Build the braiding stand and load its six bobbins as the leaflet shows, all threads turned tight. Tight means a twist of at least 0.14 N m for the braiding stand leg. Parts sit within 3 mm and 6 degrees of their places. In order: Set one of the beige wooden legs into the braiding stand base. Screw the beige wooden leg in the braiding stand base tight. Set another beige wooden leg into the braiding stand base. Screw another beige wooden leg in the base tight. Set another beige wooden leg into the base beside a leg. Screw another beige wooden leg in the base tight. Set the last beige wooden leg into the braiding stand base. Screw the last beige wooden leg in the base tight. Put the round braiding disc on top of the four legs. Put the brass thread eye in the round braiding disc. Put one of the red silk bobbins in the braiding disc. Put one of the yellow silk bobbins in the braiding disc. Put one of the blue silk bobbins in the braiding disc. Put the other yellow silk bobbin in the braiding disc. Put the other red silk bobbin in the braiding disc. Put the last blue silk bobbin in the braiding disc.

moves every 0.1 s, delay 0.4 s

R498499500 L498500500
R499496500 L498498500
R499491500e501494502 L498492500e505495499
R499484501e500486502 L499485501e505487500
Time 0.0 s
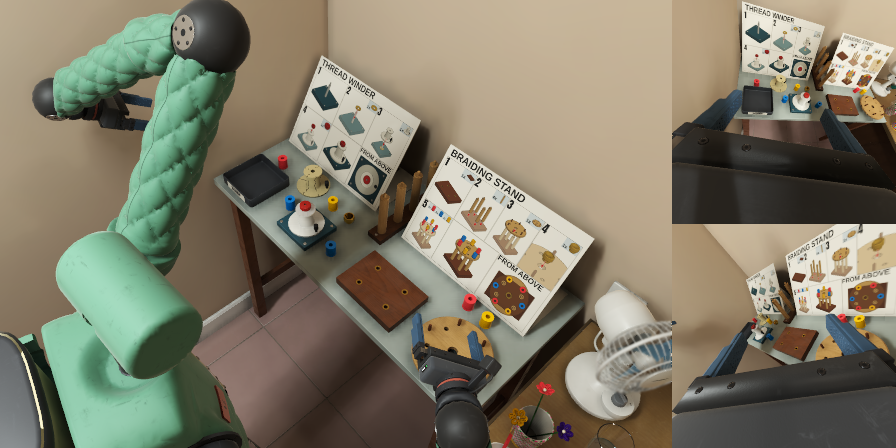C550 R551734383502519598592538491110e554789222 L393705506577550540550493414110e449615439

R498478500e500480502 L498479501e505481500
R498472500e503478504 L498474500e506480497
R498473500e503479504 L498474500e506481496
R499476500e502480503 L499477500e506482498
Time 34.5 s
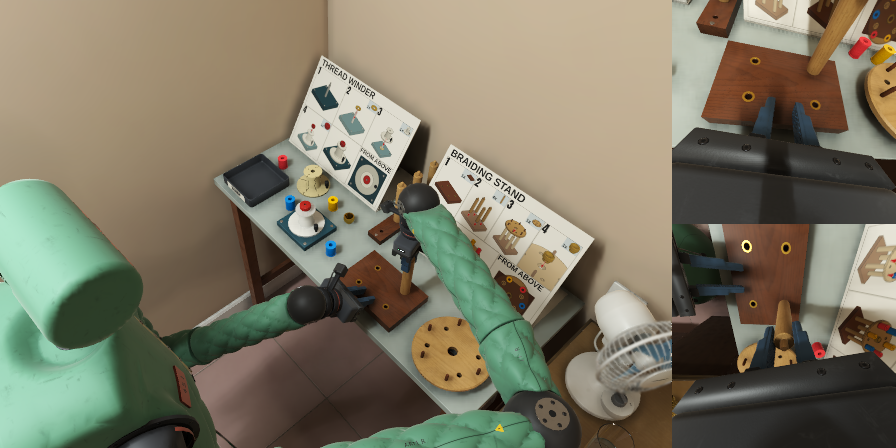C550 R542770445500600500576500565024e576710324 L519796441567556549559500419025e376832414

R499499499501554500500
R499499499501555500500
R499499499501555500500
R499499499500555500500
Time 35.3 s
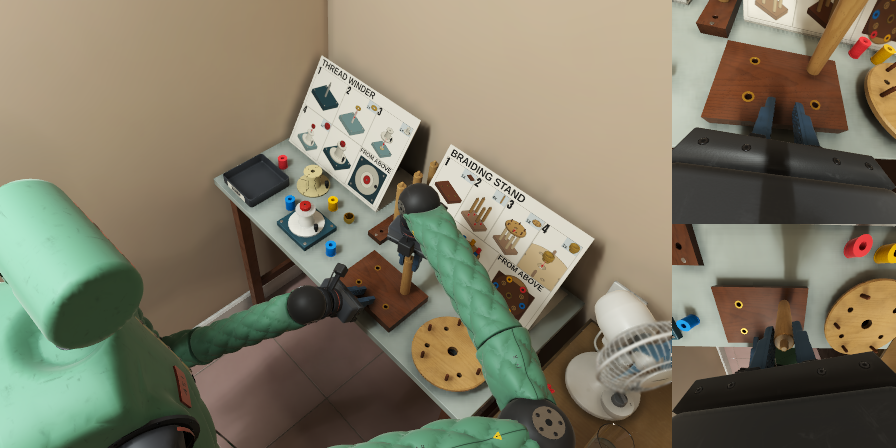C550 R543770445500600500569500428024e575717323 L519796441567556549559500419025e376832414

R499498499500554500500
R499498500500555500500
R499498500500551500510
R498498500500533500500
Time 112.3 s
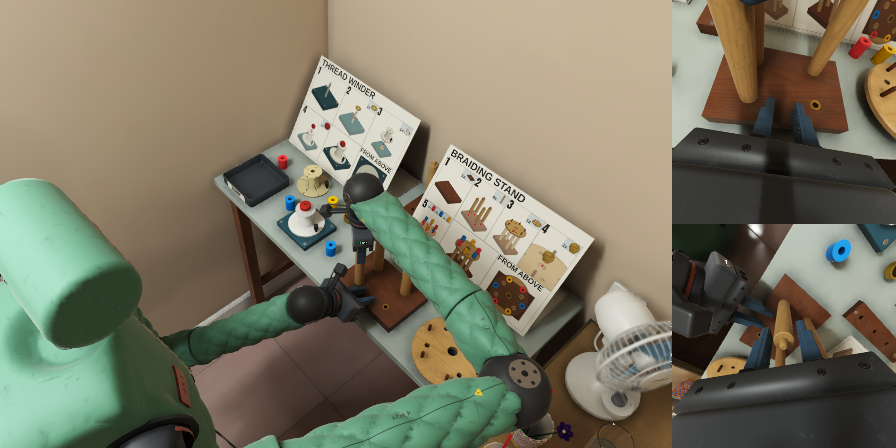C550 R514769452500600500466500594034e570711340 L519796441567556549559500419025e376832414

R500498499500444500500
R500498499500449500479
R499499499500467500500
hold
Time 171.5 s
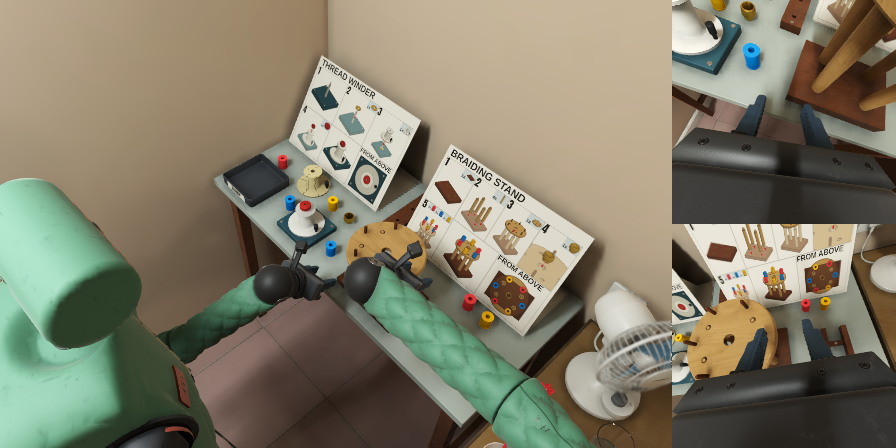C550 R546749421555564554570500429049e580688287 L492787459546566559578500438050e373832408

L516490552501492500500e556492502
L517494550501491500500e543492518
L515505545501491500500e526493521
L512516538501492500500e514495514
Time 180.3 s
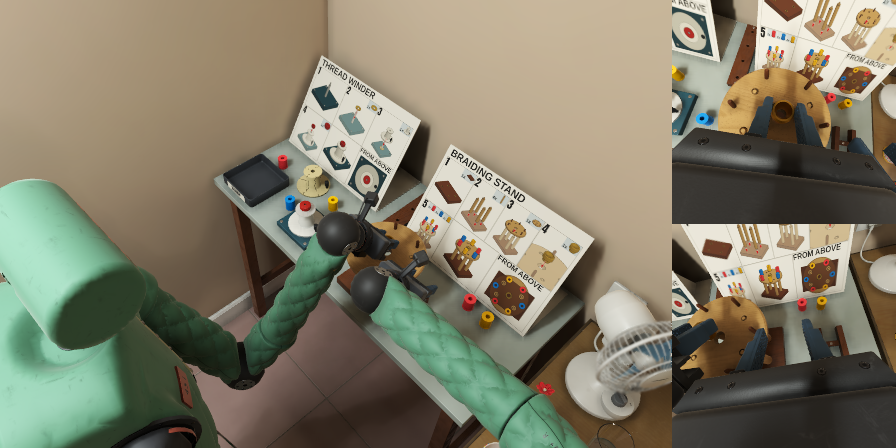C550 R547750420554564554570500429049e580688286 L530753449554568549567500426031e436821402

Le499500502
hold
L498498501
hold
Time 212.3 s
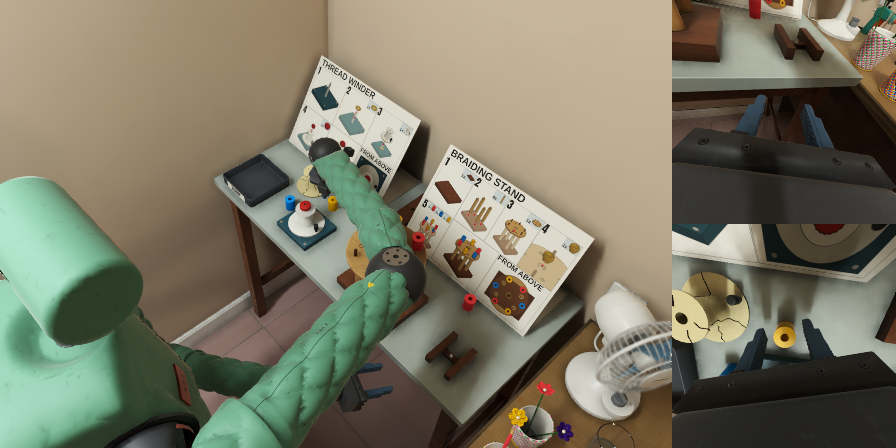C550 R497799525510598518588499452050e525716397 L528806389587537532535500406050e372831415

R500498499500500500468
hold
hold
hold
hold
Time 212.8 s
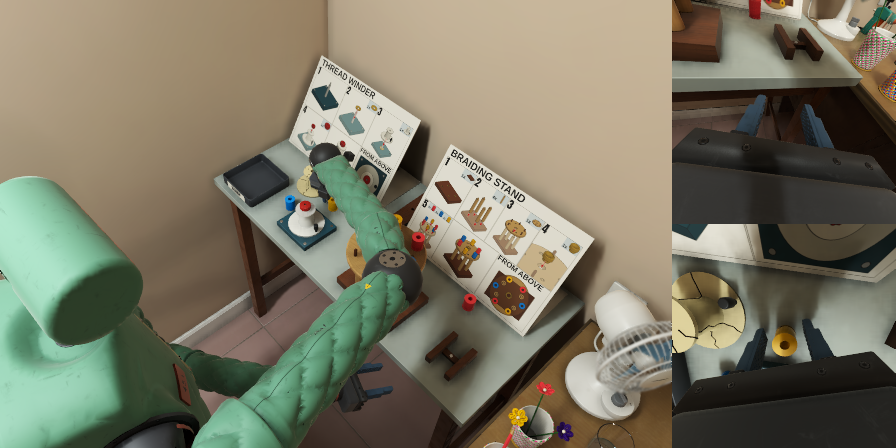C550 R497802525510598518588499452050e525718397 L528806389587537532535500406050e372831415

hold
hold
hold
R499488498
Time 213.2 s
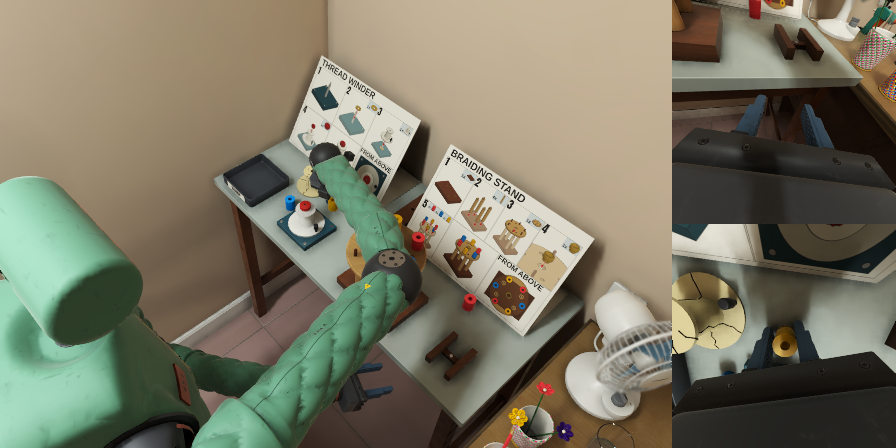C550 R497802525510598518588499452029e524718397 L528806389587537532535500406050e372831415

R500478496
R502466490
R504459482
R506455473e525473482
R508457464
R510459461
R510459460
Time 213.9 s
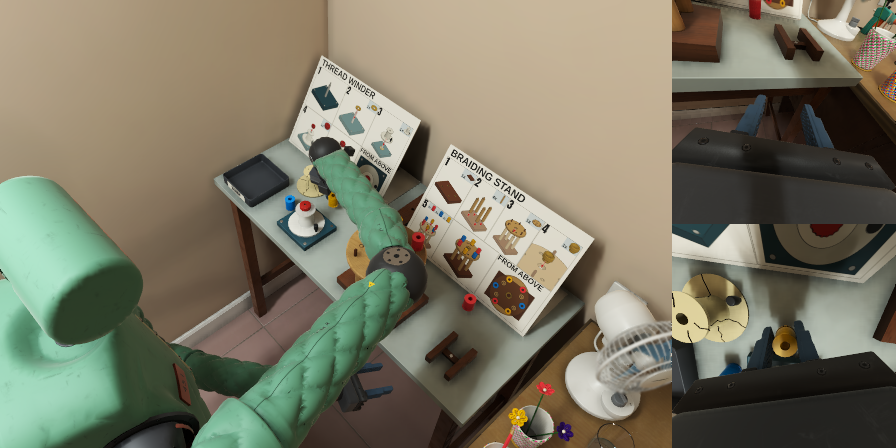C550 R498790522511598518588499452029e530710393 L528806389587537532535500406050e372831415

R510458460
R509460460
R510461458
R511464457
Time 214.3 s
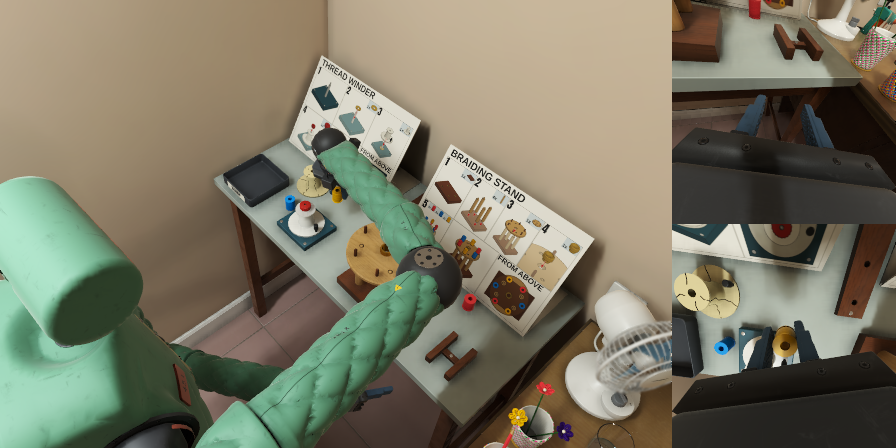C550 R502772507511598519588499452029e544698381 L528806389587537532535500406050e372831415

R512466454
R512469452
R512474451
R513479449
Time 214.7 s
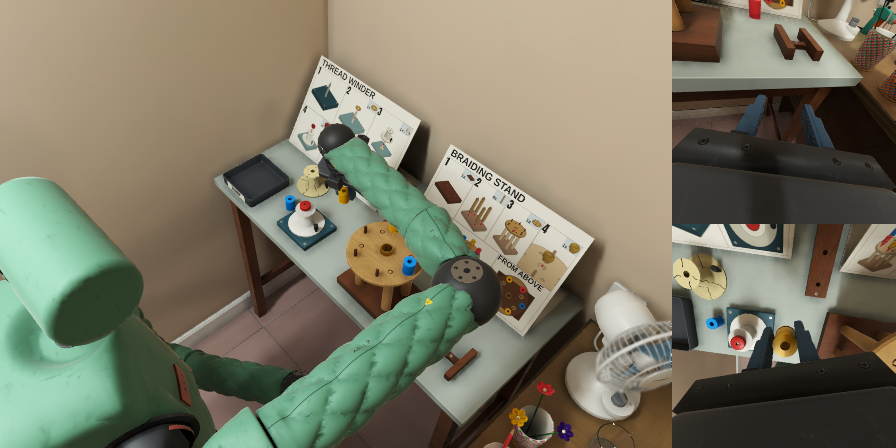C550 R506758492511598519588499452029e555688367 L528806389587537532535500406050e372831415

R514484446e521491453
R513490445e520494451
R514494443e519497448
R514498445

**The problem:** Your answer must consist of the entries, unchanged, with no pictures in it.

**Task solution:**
Build the braiding stand and load its six bobbins as the leaflet shows, all threads turned tight. Tight means a twist of at least 0.14 N m for the braiding stand leg. Parts sit within 3 mm and 6 degrees of their places. In order: Set one of the beige wooden legs into the braiding stand base. Screw the beige wooden leg in the braiding stand base tight. Set another beige wooden leg into the braiding stand base. Screw another beige wooden leg in the base tight. Set another beige wooden leg into the base beside a leg. Screw another beige wooden leg in the base tight. Set the last beige wooden leg into the braiding stand base. Screw the last beige wooden leg in the base tight. Put the round braiding disc on top of the four legs. Put the brass thread eye in the round braiding disc. Put one of the red silk bobbins in the braiding disc. Put one of the yellow silk bobbins in the braiding disc. Put one of the blue silk bobbins in the braiding disc. Put the other yellow silk bobbin in the braiding disc. Put the other red silk bobbin in the braiding disc. Put the last blue silk bobbin in the braiding disc.

moves every 0.1 s, delay 0.4 s

R498499500 L498500500
R499496500 L498498500
R499491500e501494502 L498492500e505495499
R499484501e500486502 L499485501e505487500
Time 0.0 s
C550 R551734383502519598592538491110e554789222 L393705506577550540550493414110e449615439

R498478500e500480502 L498479501e505481500
R498472500e503478504 L498474500e506480497
R498473500e503479504 L498474500e506481496
R499476500e502480503 L499477500e506482498
Time 34.5 s
C550 R542770445500600500576500565024e576710324 L519796441567556549559500419025e376832414

R499499499501554500500
R499499499501555500500
R499499499501555500500
R499499499500555500500
Time 35.3 s
C550 R543770445500600500569500428024e575717323 L519796441567556549559500419025e376832414

R499498499500554500500
R499498500500555500500
R499498500500551500510
R498498500500533500500
Time 112.3 s
C550 R514769452500600500466500594034e570711340 L519796441567556549559500419025e376832414

R500498499500444500500
R500498499500449500479
R499499499500467500500
hold
Time 171.5 s
C550 R546749421555564554570500429049e580688287 L492787459546566559578500438050e373832408

L516490552501492500500e556492502
L517494550501491500500e543492518
L515505545501491500500e526493521
L512516538501492500500e514495514
Time 180.3 s
C550 R547750420554564554570500429049e580688286 L530753449554568549567500426031e436821402

Le499500502
hold
L498498501
hold
Time 212.3 s
C550 R497799525510598518588499452050e525716397 L528806389587537532535500406050e372831415

R500498499500500500468
hold
hold
hold
hold
Time 212.8 s
C550 R497802525510598518588499452050e525718397 L528806389587537532535500406050e372831415

hold
hold
hold
R499488498
Time 213.2 s
C550 R497802525510598518588499452029e524718397 L528806389587537532535500406050e372831415

R500478496
R502466490
R504459482
R506455473e525473482
R508457464
R510459461
R510459460
Time 213.9 s
C550 R498790522511598518588499452029e530710393 L528806389587537532535500406050e372831415

R510458460
R509460460
R510461458
R511464457
Time 214.3 s
C550 R502772507511598519588499452029e544698381 L528806389587537532535500406050e372831415

R512466454
R512469452
R512474451
R513479449
Time 214.7 s
C550 R506758492511598519588499452029e555688367 L528806389587537532535500406050e372831415

R514484446e521491453
R513490445e520494451
R514494443e519497448
R514498445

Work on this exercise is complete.